Numerous studies have evaluated a wide variety of photosensitisers and alkylating agents as candidates for a pathogen inactivation process of RBC suspensions, but few with a focus on the inflammatory role of RBC. Consequently, future questions could probably investigate:

1. how this blood component differs from classical RBC components in use;

2. what are the benefits to the patients of possible pathogen inactivation processes to be used for RBC suspensions;

3. whether there a reduction in acute transfusion reactions in patients receiving future pathogen-reduced RBC (febrile non-haemolytic and/or allergic transfusion reactions, TRALI).
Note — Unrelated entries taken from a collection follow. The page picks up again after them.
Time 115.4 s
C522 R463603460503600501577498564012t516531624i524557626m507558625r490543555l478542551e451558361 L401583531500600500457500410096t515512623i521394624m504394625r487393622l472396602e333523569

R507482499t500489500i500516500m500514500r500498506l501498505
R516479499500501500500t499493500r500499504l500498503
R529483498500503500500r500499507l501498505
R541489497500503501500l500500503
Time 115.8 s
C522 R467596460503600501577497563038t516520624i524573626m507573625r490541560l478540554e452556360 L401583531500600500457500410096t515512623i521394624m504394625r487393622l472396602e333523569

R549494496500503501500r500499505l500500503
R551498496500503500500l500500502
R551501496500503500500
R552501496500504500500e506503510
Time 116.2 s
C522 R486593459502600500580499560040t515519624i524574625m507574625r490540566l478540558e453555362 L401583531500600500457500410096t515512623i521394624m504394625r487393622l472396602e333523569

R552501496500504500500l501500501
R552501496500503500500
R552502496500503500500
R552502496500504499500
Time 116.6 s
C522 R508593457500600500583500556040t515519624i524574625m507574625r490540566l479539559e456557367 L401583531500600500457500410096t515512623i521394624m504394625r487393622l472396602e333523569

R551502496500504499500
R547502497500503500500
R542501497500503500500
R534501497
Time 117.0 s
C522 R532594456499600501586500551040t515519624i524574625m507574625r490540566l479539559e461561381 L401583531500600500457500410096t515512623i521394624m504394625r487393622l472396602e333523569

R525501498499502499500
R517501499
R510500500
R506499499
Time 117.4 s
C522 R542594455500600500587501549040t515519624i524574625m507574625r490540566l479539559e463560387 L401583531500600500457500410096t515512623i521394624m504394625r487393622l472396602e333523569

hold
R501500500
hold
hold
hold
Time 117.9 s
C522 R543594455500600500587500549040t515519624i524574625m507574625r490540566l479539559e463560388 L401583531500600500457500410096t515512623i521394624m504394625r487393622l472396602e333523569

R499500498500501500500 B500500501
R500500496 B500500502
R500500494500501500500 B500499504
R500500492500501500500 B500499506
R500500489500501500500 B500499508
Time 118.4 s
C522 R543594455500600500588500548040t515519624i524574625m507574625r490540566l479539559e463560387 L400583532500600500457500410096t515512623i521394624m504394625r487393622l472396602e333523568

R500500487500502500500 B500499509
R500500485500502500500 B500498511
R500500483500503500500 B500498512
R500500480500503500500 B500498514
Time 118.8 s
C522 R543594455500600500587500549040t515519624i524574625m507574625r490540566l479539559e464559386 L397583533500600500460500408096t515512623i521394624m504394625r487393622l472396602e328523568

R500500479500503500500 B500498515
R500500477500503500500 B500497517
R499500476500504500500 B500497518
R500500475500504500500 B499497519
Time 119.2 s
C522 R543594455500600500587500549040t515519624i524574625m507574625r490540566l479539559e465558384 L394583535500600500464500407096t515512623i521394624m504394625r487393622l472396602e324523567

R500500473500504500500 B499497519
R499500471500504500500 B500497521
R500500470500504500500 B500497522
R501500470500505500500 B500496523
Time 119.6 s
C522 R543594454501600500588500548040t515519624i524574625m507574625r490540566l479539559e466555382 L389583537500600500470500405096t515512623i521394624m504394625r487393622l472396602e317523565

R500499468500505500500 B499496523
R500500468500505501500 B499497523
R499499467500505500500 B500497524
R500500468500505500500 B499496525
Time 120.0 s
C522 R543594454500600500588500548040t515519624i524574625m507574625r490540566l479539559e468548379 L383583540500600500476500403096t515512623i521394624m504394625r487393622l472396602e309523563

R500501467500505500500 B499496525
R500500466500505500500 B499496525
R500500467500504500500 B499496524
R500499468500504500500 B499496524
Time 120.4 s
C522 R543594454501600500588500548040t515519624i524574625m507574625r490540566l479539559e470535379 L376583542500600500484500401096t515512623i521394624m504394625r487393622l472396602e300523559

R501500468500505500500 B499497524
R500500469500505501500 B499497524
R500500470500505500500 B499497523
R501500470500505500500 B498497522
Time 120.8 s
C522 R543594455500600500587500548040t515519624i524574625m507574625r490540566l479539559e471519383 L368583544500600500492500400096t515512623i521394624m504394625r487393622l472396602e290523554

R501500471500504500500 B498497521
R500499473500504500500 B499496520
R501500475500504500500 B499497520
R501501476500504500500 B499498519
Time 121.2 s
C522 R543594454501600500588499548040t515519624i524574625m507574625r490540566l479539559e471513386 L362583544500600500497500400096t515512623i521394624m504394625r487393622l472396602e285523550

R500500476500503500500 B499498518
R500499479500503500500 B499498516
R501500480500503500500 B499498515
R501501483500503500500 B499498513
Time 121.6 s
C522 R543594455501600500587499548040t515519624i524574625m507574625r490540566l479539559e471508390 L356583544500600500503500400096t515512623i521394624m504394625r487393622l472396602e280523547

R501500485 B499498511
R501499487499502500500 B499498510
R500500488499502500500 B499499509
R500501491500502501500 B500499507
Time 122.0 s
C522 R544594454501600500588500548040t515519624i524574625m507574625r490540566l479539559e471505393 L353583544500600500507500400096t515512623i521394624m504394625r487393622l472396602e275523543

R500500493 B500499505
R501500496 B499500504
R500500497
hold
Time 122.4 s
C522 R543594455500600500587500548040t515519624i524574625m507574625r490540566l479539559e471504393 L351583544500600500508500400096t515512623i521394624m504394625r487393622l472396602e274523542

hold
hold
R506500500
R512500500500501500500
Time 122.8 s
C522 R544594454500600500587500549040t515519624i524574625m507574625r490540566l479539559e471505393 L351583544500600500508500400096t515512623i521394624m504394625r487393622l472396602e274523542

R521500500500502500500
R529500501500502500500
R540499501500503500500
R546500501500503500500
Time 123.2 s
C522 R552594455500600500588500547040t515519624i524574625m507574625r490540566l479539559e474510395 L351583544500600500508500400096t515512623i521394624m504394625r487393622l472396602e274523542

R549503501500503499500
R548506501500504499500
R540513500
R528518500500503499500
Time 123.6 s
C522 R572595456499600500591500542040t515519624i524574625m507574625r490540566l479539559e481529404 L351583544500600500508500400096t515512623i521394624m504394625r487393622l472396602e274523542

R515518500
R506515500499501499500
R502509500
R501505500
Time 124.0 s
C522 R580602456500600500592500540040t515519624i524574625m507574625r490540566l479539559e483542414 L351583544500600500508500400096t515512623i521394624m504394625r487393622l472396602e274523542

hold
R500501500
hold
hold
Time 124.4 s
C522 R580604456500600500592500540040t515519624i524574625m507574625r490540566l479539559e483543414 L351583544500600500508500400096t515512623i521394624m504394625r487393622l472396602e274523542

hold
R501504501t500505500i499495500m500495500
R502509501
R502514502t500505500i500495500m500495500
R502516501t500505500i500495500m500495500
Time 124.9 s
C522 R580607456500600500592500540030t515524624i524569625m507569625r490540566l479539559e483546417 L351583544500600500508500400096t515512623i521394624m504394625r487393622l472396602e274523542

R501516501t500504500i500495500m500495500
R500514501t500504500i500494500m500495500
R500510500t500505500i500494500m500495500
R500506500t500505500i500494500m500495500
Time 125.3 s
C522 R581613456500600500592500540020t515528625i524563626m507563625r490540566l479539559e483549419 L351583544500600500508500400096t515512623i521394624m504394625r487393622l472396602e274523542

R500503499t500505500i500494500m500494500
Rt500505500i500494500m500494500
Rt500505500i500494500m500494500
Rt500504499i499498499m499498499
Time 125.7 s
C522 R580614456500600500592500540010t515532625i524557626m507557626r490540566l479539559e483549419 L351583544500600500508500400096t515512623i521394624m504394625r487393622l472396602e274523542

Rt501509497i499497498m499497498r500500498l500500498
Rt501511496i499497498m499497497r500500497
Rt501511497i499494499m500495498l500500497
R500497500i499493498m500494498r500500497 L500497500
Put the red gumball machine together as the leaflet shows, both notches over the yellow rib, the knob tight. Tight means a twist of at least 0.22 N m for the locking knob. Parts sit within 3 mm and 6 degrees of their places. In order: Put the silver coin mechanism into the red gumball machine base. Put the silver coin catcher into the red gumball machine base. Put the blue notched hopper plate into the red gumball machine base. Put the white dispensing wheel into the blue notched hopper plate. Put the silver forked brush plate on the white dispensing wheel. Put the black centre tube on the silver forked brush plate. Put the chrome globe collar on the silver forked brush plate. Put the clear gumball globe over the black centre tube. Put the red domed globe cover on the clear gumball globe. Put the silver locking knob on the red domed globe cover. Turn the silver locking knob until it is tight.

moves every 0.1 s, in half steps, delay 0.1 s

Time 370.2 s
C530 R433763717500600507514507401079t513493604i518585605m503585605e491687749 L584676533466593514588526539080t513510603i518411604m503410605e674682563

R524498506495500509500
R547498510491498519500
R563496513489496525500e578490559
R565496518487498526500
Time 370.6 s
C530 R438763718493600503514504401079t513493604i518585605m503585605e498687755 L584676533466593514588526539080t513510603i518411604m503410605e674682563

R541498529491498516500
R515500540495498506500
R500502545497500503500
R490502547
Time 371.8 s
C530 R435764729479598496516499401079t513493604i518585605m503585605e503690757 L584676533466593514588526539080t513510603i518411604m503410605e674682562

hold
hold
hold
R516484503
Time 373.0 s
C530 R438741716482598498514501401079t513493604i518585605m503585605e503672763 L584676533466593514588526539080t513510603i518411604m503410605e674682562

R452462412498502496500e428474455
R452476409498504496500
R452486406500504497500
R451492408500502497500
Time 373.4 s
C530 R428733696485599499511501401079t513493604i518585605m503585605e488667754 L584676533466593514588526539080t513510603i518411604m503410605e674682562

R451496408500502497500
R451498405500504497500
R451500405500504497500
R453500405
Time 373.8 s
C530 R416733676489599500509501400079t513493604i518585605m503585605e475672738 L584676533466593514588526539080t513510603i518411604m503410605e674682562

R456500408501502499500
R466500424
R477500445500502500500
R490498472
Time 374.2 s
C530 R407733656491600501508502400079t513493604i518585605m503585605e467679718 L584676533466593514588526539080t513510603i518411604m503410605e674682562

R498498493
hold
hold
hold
Future animal and clinical studies could probably increase knowledge of the effect of RBC storage on post-transfusion outcomes and TRALI, with a specific focus on the inflammatory soluble markers observed in TRIM. Moreover, knowledge of TRIM could help answer questions concerning a possible difference between fresh and old blood, and, more interestingly, the medical effects of transfusing stored RBCs. As elegantly defined in animal models by James C. Zimring¹⁶, the question now is to understand the “induction of cytokine storm” on RBCs during storage, and the potential promotion of acute transfusion reactions.